Table 3. Number (and percentage) of drawings using each shape to depict the brain, as a function of age and graphic level (L1 = low graphic level and L2 = high graphic level).
The analysis revealed a significant decrease of round/oval shaped brains between 10-year-olds (58/90, 64%) and adults (14/38, 37%) [χ2(1) = 8.27, p = 0.004]. When decomposing this comparison for both graphic levels, we found a marginal difference only for participants with a high graphic level [χ2(1) = 4.55, p = 0.033]. In contrast, we found a significant increase between the age of 6 and 10 in the depiction of the encephalic shape (respectively, 1/76, 1% and 10/90, 11%) [χ2(1) = 6.39, p = 0.011]. However, this difference was no longer significant when the two graphic levels were considered separately. Adults also drew a significantly higher number of encephalic shapes (15/38, 39%) compared to 10-year-olds [χ2(1) = 13.68, p = 0.001], with a significant difference for participants with a low graphic level [χ2(1) = 14.93, p = 0.001] and a difference that almost reached significance for participants with a high graphic level [χ2(1) = 5.89, p = 0.015].

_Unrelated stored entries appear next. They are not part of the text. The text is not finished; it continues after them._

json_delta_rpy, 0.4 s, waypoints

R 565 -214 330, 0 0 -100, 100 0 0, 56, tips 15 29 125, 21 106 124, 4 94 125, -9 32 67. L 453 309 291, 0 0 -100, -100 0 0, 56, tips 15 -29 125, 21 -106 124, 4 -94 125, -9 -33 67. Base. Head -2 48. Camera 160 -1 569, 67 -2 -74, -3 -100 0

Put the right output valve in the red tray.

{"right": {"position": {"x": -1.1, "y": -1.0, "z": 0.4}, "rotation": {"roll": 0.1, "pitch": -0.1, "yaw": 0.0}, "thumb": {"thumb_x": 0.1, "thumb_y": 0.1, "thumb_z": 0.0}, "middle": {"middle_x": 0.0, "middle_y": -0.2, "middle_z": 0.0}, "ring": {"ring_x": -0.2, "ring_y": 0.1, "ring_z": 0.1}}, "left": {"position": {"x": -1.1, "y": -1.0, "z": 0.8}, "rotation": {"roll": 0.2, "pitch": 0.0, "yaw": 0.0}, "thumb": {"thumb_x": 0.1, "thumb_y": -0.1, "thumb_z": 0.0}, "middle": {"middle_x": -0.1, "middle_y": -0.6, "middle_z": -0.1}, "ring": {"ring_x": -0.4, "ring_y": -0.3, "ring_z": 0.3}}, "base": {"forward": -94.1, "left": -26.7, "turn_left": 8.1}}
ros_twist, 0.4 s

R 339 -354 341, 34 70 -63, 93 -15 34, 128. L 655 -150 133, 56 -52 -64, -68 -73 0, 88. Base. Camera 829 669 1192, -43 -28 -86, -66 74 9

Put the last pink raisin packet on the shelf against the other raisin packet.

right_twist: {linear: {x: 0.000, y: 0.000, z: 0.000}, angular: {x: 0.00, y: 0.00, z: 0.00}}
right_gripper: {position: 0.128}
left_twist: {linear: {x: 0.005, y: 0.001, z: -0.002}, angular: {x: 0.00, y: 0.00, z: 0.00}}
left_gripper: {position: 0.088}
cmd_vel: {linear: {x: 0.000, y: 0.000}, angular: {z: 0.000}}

Regarding the location question, almost all participants were able to indicate where the brain was located but there was a difference in the words that were used according to age. We used Chi-square analyses to compare responses between age groups. We used a Bonferroni correction for multiple comparisons we divided the standard alpha level of 0.05 by 2 and thus used an adjusted alpha of 0.025. The analyses revealed a significant decline in the use of the word head between 10-year-olds (68/90, 76%) and adults (17/38, 45%) [χ2(1) = 11.38, p = 0.001] and also a marginal decrease in the response I don't know between the age of 6 (6/76, 8%) and 8 (1/91, 1%) [χ2(1) = 4.76, p = 0.029]. In contrast, there was a significant increase in the use of the word skull between 6 (6/76, 8%) and 10 (21/90, 23%) [χ2(1) = 7.21, p = 0.007] and between 10 and adults (21/38, 55%) [χ2(1) = 12.36, p = 0.001].
For the function question, we first recorded the number of functions cited by each participant. We conducted an analysis of variance (ANOVA) with Age (6, 8, 10 years-old, adults) as a between-participants factor on the number of functions cited. The results revealed a significant effect of Age, F(3,291) = 11.64, p = 0.001, η2p = 0.11. A post-hoc Tukey test showed that 8-year-olds (M = 1.21) cited a higher number of functions than 6-year-olds (M = 1.64) (p = 0.018). There was no significant difference between the age of 8 and 10 (M = 2.00) and between 10-year-olds and adults (M = 2.11). Then, to determine whether participants cited different functions according to their age we compared the number of answers corresponding to each function between each age group using Chi-square analyses. We used a Bonferroni correction for multiple comparisons: we divided the standard alpha level of 0.05 by 5 and thus used an adjusted alpha of 0.01. Table 4 presents the number (and percentage) of answers corresponding to each function according to age. The analyses revealed that the number of participants responding I don't know significantly decreased between the age of 6 (17/76, 22%) and 8 (5/91, 5%) [χ2(1) = 10.31, p = 0.001]. The reference to thoughts also decreased with age, between 10-year-olds (61/90, 68%) and adults (16/38, 42%) [χ2(1) = 7.35, p = 0.007]. All the other functions increased with age in the participants' answers. We found a marginal increase in the reference to intelligence between 6 (28/76, 37%) and 8 (49/91, 54%) [χ2(1) = 4.82, p = 0.028]. For sensory-motricity, there was also an increase between 6 (5/76, 7%) and 8 (19/91, 21%) [χ2(1) = 6.88, p = 0.009] and between 8-year-olds and adults (16/38, 42%) [χ2(1) = 6.11, p = 0.013]. Life was more often cited by adults (13/38, 34%) than by 10-year-olds (11/90, 12%) [χ2(1) = 8.48, p = 0.004]. And there was a difference between each age group in the number of responses relative to control: a significant increase between 6 (6/76, 8%) and 8 (21/91, 23%) [χ2(1) = 7.04, p = 0.008] and between 8 and 10 (41/90, 46%) [χ2(1) = 10.15, p = 0.001].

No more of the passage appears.